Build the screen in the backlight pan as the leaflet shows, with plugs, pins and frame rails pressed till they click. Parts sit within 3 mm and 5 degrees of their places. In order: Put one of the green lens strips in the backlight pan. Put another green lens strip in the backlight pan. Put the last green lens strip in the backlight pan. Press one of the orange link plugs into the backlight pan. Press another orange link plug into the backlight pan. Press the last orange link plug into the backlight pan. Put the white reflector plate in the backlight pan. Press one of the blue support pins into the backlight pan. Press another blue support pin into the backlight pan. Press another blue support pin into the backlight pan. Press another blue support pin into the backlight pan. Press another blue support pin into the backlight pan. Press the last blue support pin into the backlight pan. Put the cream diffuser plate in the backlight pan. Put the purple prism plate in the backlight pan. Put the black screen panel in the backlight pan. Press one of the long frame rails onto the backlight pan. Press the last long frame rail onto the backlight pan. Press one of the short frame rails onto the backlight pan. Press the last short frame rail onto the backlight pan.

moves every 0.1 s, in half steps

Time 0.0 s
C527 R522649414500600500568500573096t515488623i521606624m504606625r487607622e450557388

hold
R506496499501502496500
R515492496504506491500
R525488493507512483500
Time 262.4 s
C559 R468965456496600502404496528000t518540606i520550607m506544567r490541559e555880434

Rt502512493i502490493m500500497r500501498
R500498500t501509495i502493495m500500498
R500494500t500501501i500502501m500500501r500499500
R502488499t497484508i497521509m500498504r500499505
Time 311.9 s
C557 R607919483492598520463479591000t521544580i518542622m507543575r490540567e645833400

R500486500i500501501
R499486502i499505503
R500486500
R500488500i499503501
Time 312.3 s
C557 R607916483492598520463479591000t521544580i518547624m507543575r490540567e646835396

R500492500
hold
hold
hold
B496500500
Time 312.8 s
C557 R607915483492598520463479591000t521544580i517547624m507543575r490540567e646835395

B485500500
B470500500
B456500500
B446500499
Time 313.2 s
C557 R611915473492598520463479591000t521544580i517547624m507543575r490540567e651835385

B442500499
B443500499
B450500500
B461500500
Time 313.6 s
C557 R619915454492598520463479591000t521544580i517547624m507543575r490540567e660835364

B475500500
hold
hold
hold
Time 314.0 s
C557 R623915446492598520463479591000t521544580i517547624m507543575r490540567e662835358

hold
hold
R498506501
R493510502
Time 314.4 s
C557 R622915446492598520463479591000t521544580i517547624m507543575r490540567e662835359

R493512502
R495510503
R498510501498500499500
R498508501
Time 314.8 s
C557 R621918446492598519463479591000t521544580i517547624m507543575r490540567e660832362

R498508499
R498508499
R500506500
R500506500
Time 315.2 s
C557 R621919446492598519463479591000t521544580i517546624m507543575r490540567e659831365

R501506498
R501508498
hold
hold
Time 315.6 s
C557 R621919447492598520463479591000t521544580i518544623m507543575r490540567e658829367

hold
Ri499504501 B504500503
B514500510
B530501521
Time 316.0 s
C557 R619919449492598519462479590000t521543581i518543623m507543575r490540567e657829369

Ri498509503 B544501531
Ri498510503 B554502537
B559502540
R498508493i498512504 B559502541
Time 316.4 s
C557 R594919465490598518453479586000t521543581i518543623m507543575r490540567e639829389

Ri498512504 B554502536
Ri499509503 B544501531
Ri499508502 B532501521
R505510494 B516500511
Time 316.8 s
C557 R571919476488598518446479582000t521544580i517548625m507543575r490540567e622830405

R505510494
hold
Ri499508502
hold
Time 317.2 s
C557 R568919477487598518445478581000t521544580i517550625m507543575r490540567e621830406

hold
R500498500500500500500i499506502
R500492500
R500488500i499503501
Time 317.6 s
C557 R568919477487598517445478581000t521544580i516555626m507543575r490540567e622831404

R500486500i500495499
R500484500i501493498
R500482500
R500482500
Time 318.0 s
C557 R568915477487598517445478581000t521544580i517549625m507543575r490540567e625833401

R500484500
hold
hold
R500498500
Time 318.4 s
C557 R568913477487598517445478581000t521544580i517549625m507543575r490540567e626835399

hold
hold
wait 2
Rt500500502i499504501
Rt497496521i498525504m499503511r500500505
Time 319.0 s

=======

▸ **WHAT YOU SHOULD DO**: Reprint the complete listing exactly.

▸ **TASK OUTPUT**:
Build the screen in the backlight pan as the leaflet shows, with plugs, pins and frame rails pressed till they click. Parts sit within 3 mm and 5 degrees of their places. In order: Put one of the green lens strips in the backlight pan. Put another green lens strip in the backlight pan. Put the last green lens strip in the backlight pan. Press one of the orange link plugs into the backlight pan. Press another orange link plug into the backlight pan. Press the last orange link plug into the backlight pan. Put the white reflector plate in the backlight pan. Press one of the blue support pins into the backlight pan. Press another blue support pin into the backlight pan. Press another blue support pin into the backlight pan. Press another blue support pin into the backlight pan. Press another blue support pin into the backlight pan. Press the last blue support pin into the backlight pan. Put the cream diffuser plate in the backlight pan. Put the purple prism plate in the backlight pan. Put the black screen panel in the backlight pan. Press one of the long frame rails onto the backlight pan. Press the last long frame rail onto the backlight pan. Press one of the short frame rails onto the backlight pan. Press the last short frame rail onto the backlight pan.

moves every 0.1 s, in half steps

Time 0.0 s
C527 R522649414500600500568500573096t515488623i521606624m504606625r487607622e450557388

hold
R506496499501502496500
R515492496504506491500
R525488493507512483500
Time 262.4 s
C559 R468965456496600502404496528000t518540606i520550607m506544567r490541559e555880434

Rt502512493i502490493m500500497r500501498
R500498500t501509495i502493495m500500498
R500494500t500501501i500502501m500500501r500499500
R502488499t497484508i497521509m500498504r500499505
Time 311.9 s
C557 R607919483492598520463479591000t521544580i518542622m507543575r490540567e645833400

R500486500i500501501
R499486502i499505503
R500486500
R500488500i499503501
Time 312.3 s
C557 R607916483492598520463479591000t521544580i518547624m507543575r490540567e646835396

R500492500
hold
hold
hold
B496500500
Time 312.8 s
C557 R607915483492598520463479591000t521544580i517547624m507543575r490540567e646835395

B485500500
B470500500
B456500500
B446500499
Time 313.2 s
C557 R611915473492598520463479591000t521544580i517547624m507543575r490540567e651835385

B442500499
B443500499
B450500500
B461500500
Time 313.6 s
C557 R619915454492598520463479591000t521544580i517547624m507543575r490540567e660835364

B475500500
hold
hold
hold
Time 314.0 s
C557 R623915446492598520463479591000t521544580i517547624m507543575r490540567e662835358

hold
hold
R498506501
R493510502
Time 314.4 s
C557 R622915446492598520463479591000t521544580i517547624m507543575r490540567e662835359

R493512502
R495510503
R498510501498500499500
R498508501
Time 314.8 s
C557 R621918446492598519463479591000t521544580i517547624m507543575r490540567e660832362

R498508499
R498508499
R500506500
R500506500
Time 315.2 s
C557 R621919446492598519463479591000t521544580i517546624m507543575r490540567e659831365

R501506498
R501508498
hold
hold
Time 315.6 s
C557 R621919447492598520463479591000t521544580i518544623m507543575r490540567e658829367

hold
Ri499504501 B504500503
B514500510
B530501521
Time 316.0 s
C557 R619919449492598519462479590000t521543581i518543623m507543575r490540567e657829369

Ri498509503 B544501531
Ri498510503 B554502537
B559502540
R498508493i498512504 B559502541
Time 316.4 s
C557 R594919465490598518453479586000t521543581i518543623m507543575r490540567e639829389

Ri498512504 B554502536
Ri499509503 B544501531
Ri499508502 B532501521
R505510494 B516500511
Time 316.8 s
C557 R571919476488598518446479582000t521544580i517548625m507543575r490540567e622830405

R505510494
hold
Ri499508502
hold
Time 317.2 s
C557 R568919477487598518445478581000t521544580i517550625m507543575r490540567e621830406

hold
R500498500500500500500i499506502
R500492500
R500488500i499503501
Time 317.6 s
C557 R568919477487598517445478581000t521544580i516555626m507543575r490540567e622831404

R500486500i500495499
R500484500i501493498
R500482500
R500482500
Time 318.0 s
C557 R568915477487598517445478581000t521544580i517549625m507543575r490540567e625833401

R500484500
hold
hold
R500498500
Time 318.4 s
C557 R568913477487598517445478581000t521544580i517549625m507543575r490540567e626835399

hold
hold
wait 2
Rt500500502i499504501
Rt497496521i498525504m499503511r500500505
Time 319.0 s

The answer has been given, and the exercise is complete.